You are viewing a plain text version of this content. The canonical link for it is here.
Posted to user@spark.apache.org by Mike Trienis <mi...@orcsol.com> on 2015/08/21 00:32:12 UTC
Spark SQL window functions (RowsBetween)
Hi All,
I would like some clarification regarding window functions for Apache Spark
1.4.0
-
https://databricks.com/blog/2015/07/15/introducing-window-functions-in-spark-sql.html
In particular, the "rowsBetween"
* {{{
* val w = Window.partitionBy("name").orderBy("id")
* df.select(
* sum("price").over(w.rangeBetween(Long.MinValue, 2)),
* avg("price").over(w.rowsBetween(0, 4))
* )
* }}}
Are any of the window functions available without a hive context? If the
answer is no, then is there any other way to accomplish this without using
hive?
I need to compare the the i[th] row with the [i-1]th row of col2 (sorted by
col1).
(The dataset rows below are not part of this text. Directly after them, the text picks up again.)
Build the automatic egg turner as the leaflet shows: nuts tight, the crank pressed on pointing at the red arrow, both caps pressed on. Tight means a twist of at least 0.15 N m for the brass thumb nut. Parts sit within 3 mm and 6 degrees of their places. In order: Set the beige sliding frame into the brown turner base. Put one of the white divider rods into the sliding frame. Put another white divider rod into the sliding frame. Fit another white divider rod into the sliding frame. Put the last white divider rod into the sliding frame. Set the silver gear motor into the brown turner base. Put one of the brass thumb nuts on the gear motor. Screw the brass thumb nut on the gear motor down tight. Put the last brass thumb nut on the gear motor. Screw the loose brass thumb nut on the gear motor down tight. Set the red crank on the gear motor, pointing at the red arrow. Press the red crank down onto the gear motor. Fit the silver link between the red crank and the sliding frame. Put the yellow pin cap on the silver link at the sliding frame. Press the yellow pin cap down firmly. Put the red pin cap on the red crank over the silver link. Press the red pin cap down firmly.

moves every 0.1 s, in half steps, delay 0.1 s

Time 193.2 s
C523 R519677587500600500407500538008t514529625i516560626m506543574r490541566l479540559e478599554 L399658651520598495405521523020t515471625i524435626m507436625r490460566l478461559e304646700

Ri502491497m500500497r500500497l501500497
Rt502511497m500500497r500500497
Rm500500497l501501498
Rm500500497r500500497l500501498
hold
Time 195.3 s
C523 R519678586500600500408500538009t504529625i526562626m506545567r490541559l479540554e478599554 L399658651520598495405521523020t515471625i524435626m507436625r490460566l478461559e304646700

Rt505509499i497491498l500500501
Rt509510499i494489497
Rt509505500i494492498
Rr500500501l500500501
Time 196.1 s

If item_i of the i[th] row and the item_[i-1] of the [i-1]th row are
different then I need to increment the count of item_[i-1] by 1.
col1| col2
----------------------------------------------------------
1 | item_1
2 | item_1
3 | item_2
4 | item_1
5 | item_2
6 | item_1
In the above example, if we scan two rows at a time downwards, we see that
row 2 and row 3 are different therefore we add one to item_1. Next, we see
that row 3 is different from row 4, then add one to item_2. Continue until
we end up with:
col2 | col3
-------------------------------
item_1 | 2
item_2 | 2
Thanks, Mike.